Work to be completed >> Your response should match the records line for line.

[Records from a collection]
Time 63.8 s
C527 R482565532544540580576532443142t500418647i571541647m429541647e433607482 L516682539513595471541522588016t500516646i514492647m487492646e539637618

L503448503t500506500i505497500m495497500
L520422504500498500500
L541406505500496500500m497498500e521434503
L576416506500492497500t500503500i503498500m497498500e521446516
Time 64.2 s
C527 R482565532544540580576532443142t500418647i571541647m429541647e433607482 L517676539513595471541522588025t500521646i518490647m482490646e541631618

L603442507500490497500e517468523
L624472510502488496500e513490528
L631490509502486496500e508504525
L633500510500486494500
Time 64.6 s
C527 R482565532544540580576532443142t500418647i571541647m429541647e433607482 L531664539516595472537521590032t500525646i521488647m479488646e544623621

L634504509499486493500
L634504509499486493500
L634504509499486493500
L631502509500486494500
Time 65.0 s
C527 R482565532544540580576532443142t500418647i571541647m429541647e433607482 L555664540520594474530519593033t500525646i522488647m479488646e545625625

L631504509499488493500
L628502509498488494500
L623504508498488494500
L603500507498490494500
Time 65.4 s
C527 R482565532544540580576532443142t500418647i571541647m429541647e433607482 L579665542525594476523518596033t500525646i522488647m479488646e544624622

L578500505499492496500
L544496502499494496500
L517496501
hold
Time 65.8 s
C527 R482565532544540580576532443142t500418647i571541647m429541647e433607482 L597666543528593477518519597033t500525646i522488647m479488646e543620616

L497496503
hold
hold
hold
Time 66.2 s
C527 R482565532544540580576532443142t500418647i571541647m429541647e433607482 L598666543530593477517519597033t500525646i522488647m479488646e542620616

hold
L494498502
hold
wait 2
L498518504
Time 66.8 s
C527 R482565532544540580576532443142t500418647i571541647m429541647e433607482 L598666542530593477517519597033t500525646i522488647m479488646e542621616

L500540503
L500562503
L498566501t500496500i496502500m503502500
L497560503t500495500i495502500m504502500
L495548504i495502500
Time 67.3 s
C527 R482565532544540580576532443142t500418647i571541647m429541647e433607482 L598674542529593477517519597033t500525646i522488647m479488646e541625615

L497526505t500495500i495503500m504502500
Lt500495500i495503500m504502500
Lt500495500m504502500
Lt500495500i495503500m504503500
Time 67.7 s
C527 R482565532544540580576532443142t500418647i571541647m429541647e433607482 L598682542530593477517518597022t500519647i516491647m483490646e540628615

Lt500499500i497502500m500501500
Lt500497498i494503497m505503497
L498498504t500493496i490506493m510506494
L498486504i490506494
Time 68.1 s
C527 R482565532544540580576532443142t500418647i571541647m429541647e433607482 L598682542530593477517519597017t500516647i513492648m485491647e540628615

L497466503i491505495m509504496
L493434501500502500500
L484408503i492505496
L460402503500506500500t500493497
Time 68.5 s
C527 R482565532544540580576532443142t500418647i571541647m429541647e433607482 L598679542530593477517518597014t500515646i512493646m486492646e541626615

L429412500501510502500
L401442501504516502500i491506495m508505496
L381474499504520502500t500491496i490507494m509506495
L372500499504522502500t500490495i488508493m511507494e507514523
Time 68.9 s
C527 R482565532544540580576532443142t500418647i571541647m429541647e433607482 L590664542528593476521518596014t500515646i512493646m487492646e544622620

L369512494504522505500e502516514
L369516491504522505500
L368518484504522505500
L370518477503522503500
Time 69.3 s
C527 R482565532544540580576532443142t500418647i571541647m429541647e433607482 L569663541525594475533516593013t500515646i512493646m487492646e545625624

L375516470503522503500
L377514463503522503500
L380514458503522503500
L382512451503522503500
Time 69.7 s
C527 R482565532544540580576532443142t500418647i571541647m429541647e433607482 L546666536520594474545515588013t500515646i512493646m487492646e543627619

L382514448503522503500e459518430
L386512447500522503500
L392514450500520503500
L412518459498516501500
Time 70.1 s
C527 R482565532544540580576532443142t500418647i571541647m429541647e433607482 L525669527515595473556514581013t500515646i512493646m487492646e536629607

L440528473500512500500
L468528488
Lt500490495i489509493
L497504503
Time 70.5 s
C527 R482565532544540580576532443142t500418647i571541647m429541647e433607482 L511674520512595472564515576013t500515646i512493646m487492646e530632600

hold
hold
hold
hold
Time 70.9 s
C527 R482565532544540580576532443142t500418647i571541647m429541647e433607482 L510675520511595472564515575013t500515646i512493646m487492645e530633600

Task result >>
Time 63.8 s
C527 R482565532544540580576532443142t500418647i571541647m429541647e433607482 L516682539513595471541522588016t500516646i514492647m487492646e539637618

L503448503t500506500i505497500m495497500
L520422504500498500500
L541406505500496500500m497498500e521434503
L576416506500492497500t500503500i503498500m497498500e521446516
Time 64.2 s
C527 R482565532544540580576532443142t500418647i571541647m429541647e433607482 L517676539513595471541522588025t500521646i518490647m482490646e541631618

L603442507500490497500e517468523
L624472510502488496500e513490528
L631490509502486496500e508504525
L633500510500486494500
Time 64.6 s
C527 R482565532544540580576532443142t500418647i571541647m429541647e433607482 L531664539516595472537521590032t500525646i521488647m479488646e544623621

L634504509499486493500
L634504509499486493500
L634504509499486493500
L631502509500486494500
Time 65.0 s
C527 R482565532544540580576532443142t500418647i571541647m429541647e433607482 L555664540520594474530519593033t500525646i522488647m479488646e545625625

L631504509499488493500
L628502509498488494500
L623504508498488494500
L603500507498490494500
Time 65.4 s
C527 R482565532544540580576532443142t500418647i571541647m429541647e433607482 L579665542525594476523518596033t500525646i522488647m479488646e544624622

L578500505499492496500
L544496502499494496500
L517496501
hold
Time 65.8 s
C527 R482565532544540580576532443142t500418647i571541647m429541647e433607482 L597666543528593477518519597033t500525646i522488647m479488646e543620616

L497496503
hold
hold
hold
Time 66.2 s
C527 R482565532544540580576532443142t500418647i571541647m429541647e433607482 L598666543530593477517519597033t500525646i522488647m479488646e542620616

hold
L494498502
hold
wait 2
L498518504
Time 66.8 s
C527 R482565532544540580576532443142t500418647i571541647m429541647e433607482 L598666542530593477517519597033t500525646i522488647m479488646e542621616

L500540503
L500562503
L498566501t500496500i496502500m503502500
L497560503t500495500i495502500m504502500
L495548504i495502500
Time 67.3 s
C527 R482565532544540580576532443142t500418647i571541647m429541647e433607482 L598674542529593477517519597033t500525646i522488647m479488646e541625615

L497526505t500495500i495503500m504502500
Lt500495500i495503500m504502500
Lt500495500m504502500
Lt500495500i495503500m504503500
Time 67.7 s
C527 R482565532544540580576532443142t500418647i571541647m429541647e433607482 L598682542530593477517518597022t500519647i516491647m483490646e540628615

Lt500499500i497502500m500501500
Lt500497498i494503497m505503497
L498498504t500493496i490506493m510506494
L498486504i490506494
Time 68.1 s
C527 R482565532544540580576532443142t500418647i571541647m429541647e433607482 L598682542530593477517519597017t500516647i513492648m485491647e540628615

L497466503i491505495m509504496
L493434501500502500500
L484408503i492505496
L460402503500506500500t500493497
Time 68.5 s
C527 R482565532544540580576532443142t500418647i571541647m429541647e433607482 L598679542530593477517518597014t500515646i512493646m486492646e541626615

L429412500501510502500
L401442501504516502500i491506495m508505496
L381474499504520502500t500491496i490507494m509506495
L372500499504522502500t500490495i488508493m511507494e507514523
Time 68.9 s
C527 R482565532544540580576532443142t500418647i571541647m429541647e433607482 L590664542528593476521518596014t500515646i512493646m487492646e544622620

L369512494504522505500e502516514
L369516491504522505500
L368518484504522505500
L370518477503522503500
Time 69.3 s
C527 R482565532544540580576532443142t500418647i571541647m429541647e433607482 L569663541525594475533516593013t500515646i512493646m487492646e545625624

L375516470503522503500
L377514463503522503500
L380514458503522503500
L382512451503522503500
Time 69.7 s
C527 R482565532544540580576532443142t500418647i571541647m429541647e433607482 L546666536520594474545515588013t500515646i512493646m487492646e543627619

L382514448503522503500e459518430
L386512447500522503500
L392514450500520503500
L412518459498516501500
Time 70.1 s
C527 R482565532544540580576532443142t500418647i571541647m429541647e433607482 L525669527515595473556514581013t500515646i512493646m487492646e536629607

L440528473500512500500
L468528488
Lt500490495i489509493
L497504503
Time 70.5 s
C527 R482565532544540580576532443142t500418647i571541647m429541647e433607482 L511674520512595472564515576013t500515646i512493646m487492646e530632600

hold
hold
hold
hold
Time 70.9 s
C527 R482565532544540580576532443142t500418647i571541647m429541647e433607482 L510675520511595472564515575013t500515646i512493646m487492645e530633600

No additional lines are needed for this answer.